Request a Linux Shockwave player here: http://www.macromedia.com/support/email/wishform/
Looks pretty much based on their experimental search called "Accessible View".
http://www.google.com/experimental/#Axs
The patent process has not only proven to be laughable, but completely ignorant of prior art. I'm gonna get a team of lawyers and apply for a patent on the enter key. Bwa-ha-ha!
When you're running NoScript, it won't matter if "anyone could do it" because when you arrive on anyone's page, it will NOT run the mouse-tracking script. For the tracking to work, you would have to turn on scripting on that new site.
All scripts are blocked except those URLs you have allowed in the past. A new page with its own script is blocked by default.
NoScript = No mouse tracking.
as bad as we say ad-targeting is, totally un-targeted ads are pure noise.
You say that like noise is a BAD thing. But noise is very much easier to ignore than someone calling out to you. So I say let 'em stay untargetted and ignorable.
I knew learning all those keyboard shortcuts would eventually pay off!
Serious prior use on this one.
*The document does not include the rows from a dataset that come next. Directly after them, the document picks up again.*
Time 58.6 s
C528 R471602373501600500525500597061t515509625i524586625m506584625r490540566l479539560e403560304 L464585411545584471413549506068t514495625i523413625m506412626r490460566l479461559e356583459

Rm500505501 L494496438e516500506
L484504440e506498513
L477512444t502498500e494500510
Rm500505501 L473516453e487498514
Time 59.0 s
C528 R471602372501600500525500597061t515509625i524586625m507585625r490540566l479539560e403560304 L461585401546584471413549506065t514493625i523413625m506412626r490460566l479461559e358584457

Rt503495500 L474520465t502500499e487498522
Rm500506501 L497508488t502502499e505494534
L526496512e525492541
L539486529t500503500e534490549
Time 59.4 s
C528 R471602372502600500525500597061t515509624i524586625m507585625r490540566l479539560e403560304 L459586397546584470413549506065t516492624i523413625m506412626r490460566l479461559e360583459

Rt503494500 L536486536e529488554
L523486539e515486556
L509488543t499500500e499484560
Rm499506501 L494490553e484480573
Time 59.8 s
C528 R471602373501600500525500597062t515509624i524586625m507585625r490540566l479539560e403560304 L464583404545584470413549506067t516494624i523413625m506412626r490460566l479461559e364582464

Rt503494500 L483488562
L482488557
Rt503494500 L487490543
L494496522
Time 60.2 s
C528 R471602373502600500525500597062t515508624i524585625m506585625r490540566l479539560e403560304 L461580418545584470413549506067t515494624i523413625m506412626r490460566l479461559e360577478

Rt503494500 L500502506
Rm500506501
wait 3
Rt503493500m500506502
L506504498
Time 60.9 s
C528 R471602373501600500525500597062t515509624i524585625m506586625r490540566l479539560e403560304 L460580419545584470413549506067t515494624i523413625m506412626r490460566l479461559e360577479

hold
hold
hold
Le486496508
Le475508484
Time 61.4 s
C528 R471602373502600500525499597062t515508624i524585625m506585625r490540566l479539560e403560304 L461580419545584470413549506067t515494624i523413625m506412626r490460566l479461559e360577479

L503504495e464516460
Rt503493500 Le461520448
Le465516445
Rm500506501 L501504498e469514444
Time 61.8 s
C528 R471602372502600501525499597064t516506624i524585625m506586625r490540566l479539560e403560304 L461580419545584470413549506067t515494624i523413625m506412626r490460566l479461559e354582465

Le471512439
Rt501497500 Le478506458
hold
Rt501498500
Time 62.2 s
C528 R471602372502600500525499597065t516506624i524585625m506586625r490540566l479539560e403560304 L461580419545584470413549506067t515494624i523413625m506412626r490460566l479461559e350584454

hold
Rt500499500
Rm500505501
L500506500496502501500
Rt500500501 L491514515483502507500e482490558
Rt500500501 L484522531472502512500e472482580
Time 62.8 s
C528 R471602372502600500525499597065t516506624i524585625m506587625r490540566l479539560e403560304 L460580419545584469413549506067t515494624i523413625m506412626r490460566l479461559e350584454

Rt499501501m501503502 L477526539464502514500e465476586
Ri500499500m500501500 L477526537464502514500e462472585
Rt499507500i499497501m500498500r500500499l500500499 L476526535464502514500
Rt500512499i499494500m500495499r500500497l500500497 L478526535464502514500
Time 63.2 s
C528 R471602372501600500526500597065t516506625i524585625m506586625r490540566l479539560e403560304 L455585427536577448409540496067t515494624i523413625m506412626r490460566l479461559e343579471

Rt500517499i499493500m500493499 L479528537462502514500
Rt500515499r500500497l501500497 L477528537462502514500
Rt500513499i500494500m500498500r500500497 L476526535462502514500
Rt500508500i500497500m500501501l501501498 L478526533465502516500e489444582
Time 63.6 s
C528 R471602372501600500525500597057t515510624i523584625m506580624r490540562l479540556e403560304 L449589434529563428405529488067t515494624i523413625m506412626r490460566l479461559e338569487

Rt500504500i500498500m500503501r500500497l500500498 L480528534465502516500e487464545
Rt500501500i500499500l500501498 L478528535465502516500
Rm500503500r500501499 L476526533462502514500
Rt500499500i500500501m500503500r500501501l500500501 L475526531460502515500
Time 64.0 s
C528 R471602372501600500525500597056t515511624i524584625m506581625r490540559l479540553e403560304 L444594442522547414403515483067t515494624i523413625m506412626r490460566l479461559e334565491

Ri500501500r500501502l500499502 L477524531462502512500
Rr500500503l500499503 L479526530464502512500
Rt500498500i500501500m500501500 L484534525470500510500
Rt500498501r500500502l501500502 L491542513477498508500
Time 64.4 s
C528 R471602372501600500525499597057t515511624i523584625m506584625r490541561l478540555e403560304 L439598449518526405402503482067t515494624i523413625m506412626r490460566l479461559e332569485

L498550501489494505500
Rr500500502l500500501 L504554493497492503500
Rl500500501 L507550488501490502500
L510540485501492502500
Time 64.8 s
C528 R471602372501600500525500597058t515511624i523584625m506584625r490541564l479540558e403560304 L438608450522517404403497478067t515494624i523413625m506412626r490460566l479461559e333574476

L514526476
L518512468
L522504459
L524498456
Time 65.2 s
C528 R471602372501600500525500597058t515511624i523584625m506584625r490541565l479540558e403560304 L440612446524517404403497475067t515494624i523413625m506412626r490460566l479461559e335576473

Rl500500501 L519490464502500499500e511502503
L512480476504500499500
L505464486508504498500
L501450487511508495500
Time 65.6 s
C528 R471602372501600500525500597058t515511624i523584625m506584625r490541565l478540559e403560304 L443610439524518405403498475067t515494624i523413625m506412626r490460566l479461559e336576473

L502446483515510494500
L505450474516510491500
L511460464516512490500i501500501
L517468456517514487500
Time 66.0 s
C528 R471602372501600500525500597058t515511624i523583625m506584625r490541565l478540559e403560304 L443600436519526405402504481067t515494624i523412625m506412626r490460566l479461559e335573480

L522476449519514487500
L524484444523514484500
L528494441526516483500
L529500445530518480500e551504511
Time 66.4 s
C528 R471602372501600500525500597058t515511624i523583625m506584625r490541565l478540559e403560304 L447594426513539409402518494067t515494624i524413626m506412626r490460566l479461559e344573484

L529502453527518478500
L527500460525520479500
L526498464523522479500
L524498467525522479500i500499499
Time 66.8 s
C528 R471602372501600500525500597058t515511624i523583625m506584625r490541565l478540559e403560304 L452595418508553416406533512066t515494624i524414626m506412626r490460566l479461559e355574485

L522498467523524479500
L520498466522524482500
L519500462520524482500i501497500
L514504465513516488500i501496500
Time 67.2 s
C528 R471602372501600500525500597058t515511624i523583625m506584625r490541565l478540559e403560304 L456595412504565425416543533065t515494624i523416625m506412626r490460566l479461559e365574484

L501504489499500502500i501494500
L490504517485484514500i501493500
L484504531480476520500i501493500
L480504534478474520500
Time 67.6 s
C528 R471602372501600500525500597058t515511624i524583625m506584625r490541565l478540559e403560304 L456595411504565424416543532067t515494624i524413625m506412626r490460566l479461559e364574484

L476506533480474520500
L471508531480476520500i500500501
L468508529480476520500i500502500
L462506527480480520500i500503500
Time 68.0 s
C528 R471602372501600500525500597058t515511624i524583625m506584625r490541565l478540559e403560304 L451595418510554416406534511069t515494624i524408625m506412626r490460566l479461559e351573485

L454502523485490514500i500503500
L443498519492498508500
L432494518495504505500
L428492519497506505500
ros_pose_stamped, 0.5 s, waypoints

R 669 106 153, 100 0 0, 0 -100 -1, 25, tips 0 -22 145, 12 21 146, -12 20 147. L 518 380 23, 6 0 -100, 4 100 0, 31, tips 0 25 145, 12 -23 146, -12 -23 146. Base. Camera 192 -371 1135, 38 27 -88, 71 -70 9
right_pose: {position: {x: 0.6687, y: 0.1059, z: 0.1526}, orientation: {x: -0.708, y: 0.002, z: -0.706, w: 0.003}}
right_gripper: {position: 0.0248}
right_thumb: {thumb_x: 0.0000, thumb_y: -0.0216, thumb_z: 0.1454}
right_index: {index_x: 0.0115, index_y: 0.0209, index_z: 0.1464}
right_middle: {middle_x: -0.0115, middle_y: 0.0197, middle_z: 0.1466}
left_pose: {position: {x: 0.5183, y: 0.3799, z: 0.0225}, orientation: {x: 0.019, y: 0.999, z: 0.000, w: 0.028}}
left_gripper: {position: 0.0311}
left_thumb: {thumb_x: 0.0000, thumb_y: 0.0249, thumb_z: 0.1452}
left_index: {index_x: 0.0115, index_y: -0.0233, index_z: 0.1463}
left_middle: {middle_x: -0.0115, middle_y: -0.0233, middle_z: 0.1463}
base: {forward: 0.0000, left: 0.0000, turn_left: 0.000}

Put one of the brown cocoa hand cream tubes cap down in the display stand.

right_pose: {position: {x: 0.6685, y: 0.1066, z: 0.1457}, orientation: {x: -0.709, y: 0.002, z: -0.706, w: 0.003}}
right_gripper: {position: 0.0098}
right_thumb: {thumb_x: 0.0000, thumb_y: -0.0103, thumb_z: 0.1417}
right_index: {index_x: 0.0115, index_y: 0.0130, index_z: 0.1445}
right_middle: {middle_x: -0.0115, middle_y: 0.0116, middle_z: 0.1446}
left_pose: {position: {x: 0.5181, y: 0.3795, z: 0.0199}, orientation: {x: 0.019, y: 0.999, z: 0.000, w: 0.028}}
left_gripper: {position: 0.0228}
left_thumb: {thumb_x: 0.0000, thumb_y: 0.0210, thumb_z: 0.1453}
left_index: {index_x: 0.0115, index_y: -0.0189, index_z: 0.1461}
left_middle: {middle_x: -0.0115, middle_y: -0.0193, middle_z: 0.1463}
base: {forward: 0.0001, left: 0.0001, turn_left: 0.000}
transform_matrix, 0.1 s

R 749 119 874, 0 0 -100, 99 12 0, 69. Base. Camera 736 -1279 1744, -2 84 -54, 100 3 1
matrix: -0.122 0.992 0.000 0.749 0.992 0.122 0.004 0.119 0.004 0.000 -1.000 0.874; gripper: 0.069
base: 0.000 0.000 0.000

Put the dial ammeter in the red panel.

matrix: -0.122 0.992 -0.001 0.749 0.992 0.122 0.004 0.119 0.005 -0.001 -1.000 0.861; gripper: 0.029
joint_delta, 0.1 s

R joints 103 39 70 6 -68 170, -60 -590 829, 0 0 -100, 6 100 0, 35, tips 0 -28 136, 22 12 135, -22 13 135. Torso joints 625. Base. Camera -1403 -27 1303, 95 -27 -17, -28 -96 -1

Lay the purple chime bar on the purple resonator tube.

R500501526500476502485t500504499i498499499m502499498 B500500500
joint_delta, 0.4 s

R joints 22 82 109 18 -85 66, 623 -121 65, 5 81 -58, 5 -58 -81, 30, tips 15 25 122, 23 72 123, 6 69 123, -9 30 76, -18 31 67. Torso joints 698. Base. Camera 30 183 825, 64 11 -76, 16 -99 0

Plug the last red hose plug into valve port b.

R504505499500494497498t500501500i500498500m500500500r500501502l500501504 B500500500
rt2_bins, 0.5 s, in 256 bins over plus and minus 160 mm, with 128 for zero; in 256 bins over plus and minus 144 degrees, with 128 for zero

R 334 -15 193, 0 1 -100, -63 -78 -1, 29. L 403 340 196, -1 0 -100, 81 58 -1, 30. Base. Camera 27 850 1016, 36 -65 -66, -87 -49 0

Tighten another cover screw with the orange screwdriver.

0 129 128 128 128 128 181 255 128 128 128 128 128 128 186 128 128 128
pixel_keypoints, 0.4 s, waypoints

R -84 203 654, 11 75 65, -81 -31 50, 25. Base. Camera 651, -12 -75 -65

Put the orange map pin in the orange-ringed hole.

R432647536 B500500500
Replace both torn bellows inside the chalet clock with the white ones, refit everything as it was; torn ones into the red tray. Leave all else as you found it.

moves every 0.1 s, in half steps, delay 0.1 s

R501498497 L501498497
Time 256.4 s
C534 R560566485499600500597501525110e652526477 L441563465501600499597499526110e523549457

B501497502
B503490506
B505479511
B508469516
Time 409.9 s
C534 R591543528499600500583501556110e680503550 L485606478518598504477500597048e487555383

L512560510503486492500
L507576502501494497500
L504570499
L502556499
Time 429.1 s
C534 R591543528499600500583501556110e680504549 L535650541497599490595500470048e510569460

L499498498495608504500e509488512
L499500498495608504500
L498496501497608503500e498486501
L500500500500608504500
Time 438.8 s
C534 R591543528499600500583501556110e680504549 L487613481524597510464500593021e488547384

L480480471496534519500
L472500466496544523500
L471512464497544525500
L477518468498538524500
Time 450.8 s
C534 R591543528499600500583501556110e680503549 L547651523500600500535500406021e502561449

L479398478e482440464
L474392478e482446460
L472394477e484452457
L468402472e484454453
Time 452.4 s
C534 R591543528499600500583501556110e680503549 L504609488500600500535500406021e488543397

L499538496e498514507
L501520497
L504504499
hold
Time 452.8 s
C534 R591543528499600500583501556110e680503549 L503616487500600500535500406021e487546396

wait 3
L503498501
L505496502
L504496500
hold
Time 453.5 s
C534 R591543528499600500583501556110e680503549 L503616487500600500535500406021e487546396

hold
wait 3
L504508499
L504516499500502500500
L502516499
Would have to read this closer to make sure prior use exists, but I am pretty sure it does. In 2001, the owner of a company I contracted to requested that I track the location of a user's mouse every time it came to rest in order to improve the user experience on the website. It revealed some really interesting data that drove the design of the site. Furthermore, we started to use it to modify the search results based on user behavior. If someone hovered over a like sounding artist, but didn't click, we would compare that against what they ultimately selected and decide whether to display more of both or to eliminate the one they hovered over. Furthermore, that type of experience existed prior to then, as it wasn't even an original idea to the company's owner. He had picked it up from user experience testing when he worked at Microsoft in the 90s. Total prior use here, this should be denied.